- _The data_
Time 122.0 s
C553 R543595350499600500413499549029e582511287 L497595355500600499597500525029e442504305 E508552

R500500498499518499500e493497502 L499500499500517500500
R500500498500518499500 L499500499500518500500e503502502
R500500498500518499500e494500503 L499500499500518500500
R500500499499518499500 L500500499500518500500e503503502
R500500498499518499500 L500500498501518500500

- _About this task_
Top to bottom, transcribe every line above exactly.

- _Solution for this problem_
Time 122.0 s
C553 R543595350499600500413499549029e582511287 L497595355500600499597500525029e442504305 E508552

R500500498499518499500e493497502 L499500499500517500500
R500500498500518499500 L499500499500518500500e503502502
R500500498500518499500e494500503 L499500499500518500500
R500500499499518499500 L500500499500518500500e503503502
R500500498499518499500 L500500498501518500500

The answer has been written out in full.